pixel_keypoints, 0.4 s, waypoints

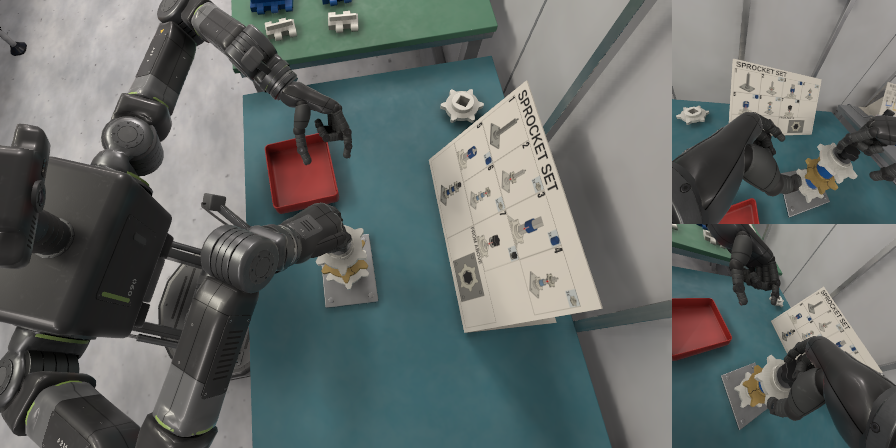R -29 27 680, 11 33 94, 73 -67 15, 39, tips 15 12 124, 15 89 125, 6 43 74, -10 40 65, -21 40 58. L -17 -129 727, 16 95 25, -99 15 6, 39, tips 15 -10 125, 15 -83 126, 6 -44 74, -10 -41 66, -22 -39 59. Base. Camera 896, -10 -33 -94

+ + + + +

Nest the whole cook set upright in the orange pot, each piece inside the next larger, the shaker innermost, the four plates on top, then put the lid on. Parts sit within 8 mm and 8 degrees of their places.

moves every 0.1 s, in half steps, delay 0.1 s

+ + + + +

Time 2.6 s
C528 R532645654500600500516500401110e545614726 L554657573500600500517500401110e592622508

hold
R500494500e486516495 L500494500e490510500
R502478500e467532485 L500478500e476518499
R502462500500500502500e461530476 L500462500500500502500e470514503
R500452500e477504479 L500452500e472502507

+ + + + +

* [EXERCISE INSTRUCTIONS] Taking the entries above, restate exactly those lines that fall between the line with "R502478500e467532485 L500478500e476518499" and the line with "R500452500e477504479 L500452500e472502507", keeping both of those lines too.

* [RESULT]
R502478500e467532485 L500478500e476518499
R502462500500500502500e461530476 L500462500500500502500e470514503
R500452500e477504479 L500452500e472502507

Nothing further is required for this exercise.